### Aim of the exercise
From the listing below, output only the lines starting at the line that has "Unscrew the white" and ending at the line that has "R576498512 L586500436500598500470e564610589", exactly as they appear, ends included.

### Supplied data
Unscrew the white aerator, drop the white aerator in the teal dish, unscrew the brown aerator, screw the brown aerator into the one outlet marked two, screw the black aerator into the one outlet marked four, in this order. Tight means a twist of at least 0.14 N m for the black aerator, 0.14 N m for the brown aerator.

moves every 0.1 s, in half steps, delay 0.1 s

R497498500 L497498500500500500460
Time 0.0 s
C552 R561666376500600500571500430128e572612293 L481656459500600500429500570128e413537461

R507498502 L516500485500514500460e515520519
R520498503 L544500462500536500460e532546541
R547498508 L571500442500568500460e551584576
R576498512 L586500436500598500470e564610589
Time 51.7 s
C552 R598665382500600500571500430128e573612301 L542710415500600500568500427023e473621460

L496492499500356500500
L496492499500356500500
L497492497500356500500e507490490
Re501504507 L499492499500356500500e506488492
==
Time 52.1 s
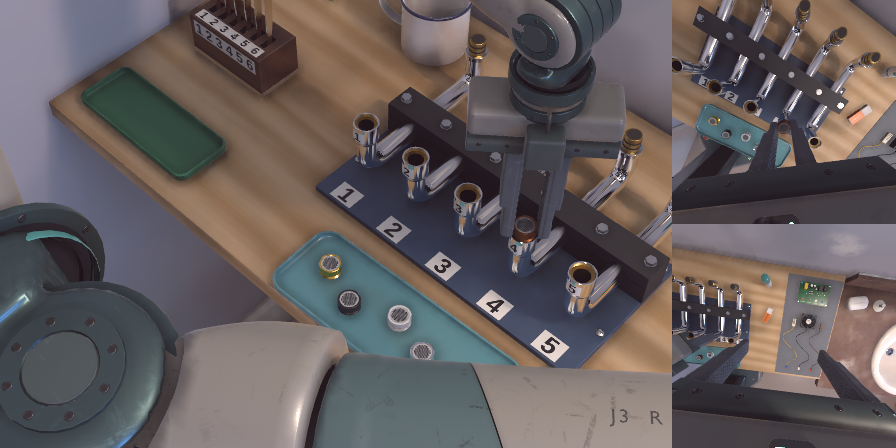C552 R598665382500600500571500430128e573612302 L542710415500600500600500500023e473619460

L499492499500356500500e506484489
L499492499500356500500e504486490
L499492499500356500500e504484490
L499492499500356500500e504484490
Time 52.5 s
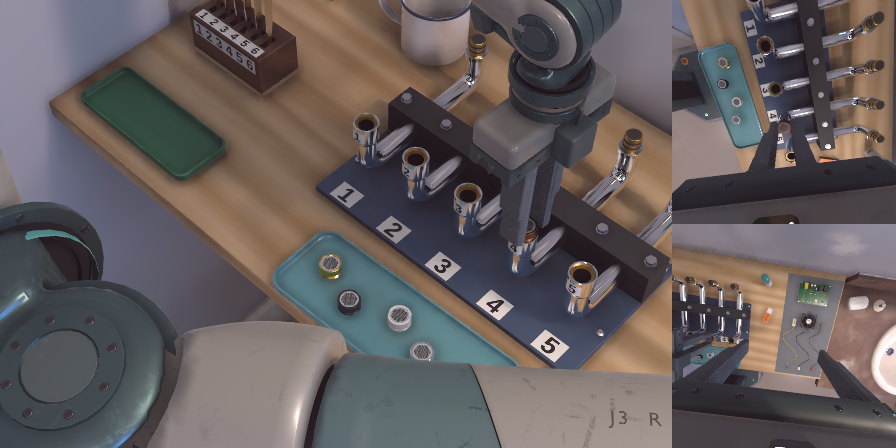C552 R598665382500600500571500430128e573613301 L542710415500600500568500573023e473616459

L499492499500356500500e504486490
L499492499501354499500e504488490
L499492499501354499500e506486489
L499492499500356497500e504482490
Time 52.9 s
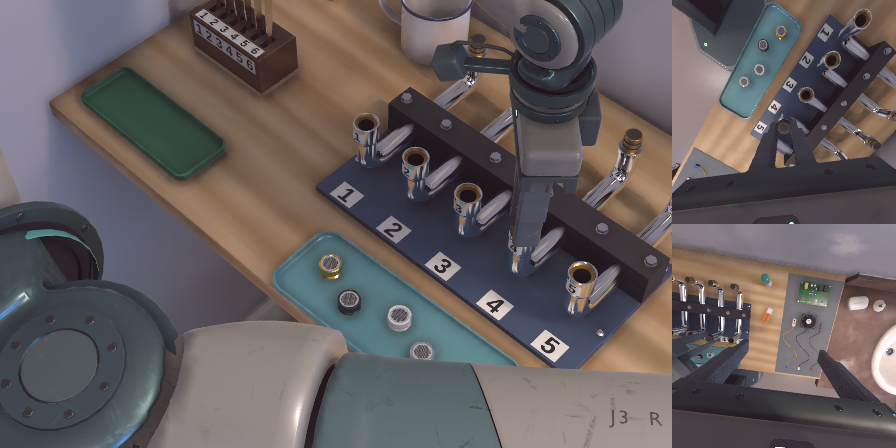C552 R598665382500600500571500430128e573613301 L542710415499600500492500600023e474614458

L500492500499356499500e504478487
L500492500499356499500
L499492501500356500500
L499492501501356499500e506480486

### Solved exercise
Unscrew the white aerator, drop the white aerator in the teal dish, unscrew the brown aerator, screw the brown aerator into the one outlet marked two, screw the black aerator into the one outlet marked four, in this order. Tight means a twist of at least 0.14 N m for the black aerator, 0.14 N m for the brown aerator.

moves every 0.1 s, in half steps, delay 0.1 s

R497498500 L497498500500500500460
Time 0.0 s
C552 R561666376500600500571500430128e572612293 L481656459500600500429500570128e413537461

R507498502 L516500485500514500460e515520519
R520498503 L544500462500536500460e532546541
R547498508 L571500442500568500460e551584576
R576498512 L586500436500598500470e564610589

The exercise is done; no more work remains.